Il faut dire que les pouvoirs publics ont concocté des programmes sous la pression des mouvements populaires et socio-politiques. Plusieurs projets disparates sans aucune cohérence, qui n’ont pas encore été réalisés, connaissent des obstacles et des difficultés et ne sont même pas de nature à créer des emplois permanents ou à impulser une dynamique de croissance._
Il s’agit de la construction de la route expresse Tunis-Jelma dont les travaux ne commenceront que fin 2018 au mieux, et de l’exploitation du gisement de phosphate de Meknassy qui rencontre des difficultés au niveau de l’acquisition des terres nécessaires à l’exploitation et qui n’a pas encore trouvé de financement. Ainsi que le marché du gros de la ville de Sidi Bouzid qui doit être construit sur 20 ha mais dont les travaux n’ont pas encore été entamés, outre le financement à trouver. La plupart des projets n’ont pas encore été engagés car il faut trouver les financements nécessaires, assainir le statut foncier, réaliser les études techniques et économiques, lancer les appels d’offres et surtout trouver les entreprises qui accepteront de les réaliser.
Il y a également l’approvisionnement en gaz de la ville pour 45 MD, la construction d’une station de production d’électricité à Mazouna avec une puissance de 100 MW pour 250 MD, ainsi que l’électrification des puits.
Le barrage d’Ezzazia est prévu, mais est-ce que les études ont été faites ? De quel coût s’agit-il ? Y a-t-il un financement et une date pour le début et la fin des travaux ?
Il est fondamental que l’Etat assume son rôle en matière de réalisation et de modernisation des infrastructures de base : construction de routes, aménagement de zones industrielles, raccordement aux réseaux électriques, alimentation en gaz et en eau potable, organisation des transports publics, formation professionnelle…
Il doit également créer un climat des affaires favorable à l’investissement privé : simplification des formalités administratives, facilitations d’accès au crédit bancaire, incitations financières et fiscales, instauration d’un climat de confiance entre l’administration et les promoteurs privés.
L’amorce de la promotion du développement régional ne peut être une réalité sans l’engagement ferme et irréversible du secteur privé, que ce soit celui des chefs d’entreprises et des hommes d’affaires originaires de la région qui s’approprient ainsi la destinée de leur origine et prennent en charge sa croissance économique, ou bien celui des entrepreneurs originaires des grandes villes du littoral qui disposent de capitaux et découvrent des opportunités d’investissement et de création de projets économiques dans les régions.
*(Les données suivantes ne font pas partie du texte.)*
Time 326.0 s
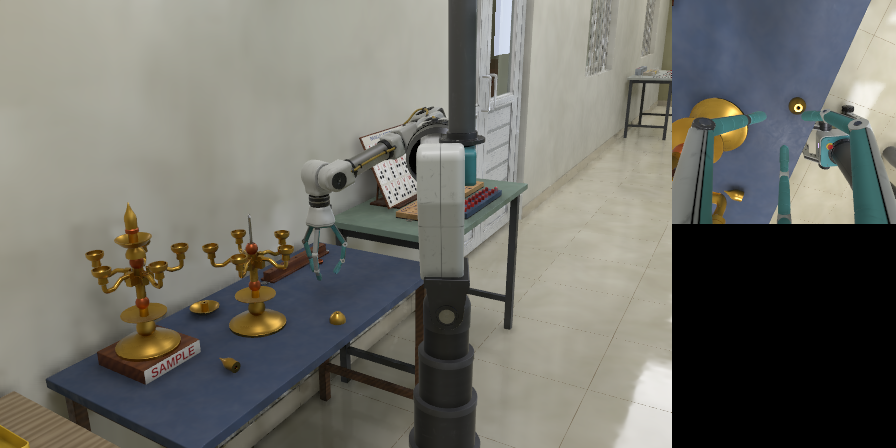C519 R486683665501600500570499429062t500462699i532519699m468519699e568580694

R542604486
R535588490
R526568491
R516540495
Car en fait, ce sont les investisseurs privés à travers l’implantation de projets économiques dans les régions qui vont dynamiser les activités économiques de la région, créer de la valeur ajoutée et des emplois sur place.
Pour “faire bouger les choses”, il faut une ferme volonté des politiques de concevoir la croissance économique des régions et de faire aboutir les projets, grâce à la mobilisation des responsables techniques et des cadres administratifs supérieurs dans les régions.
Un suivi et un contrôle continu de l’avancement des chantiers s’imposent.
Ce qui est valable pour Sidi Bouzid l’est pour tous les gouvernorats des régions intérieures défavorisées : Kasserine, Siliana, Kébili, Tataouine, Medenine, Kairouan, Jendouba, Gafsa…
Il faut compter 12 gouvernorats sur 24 en attendant que l’on crée les districts.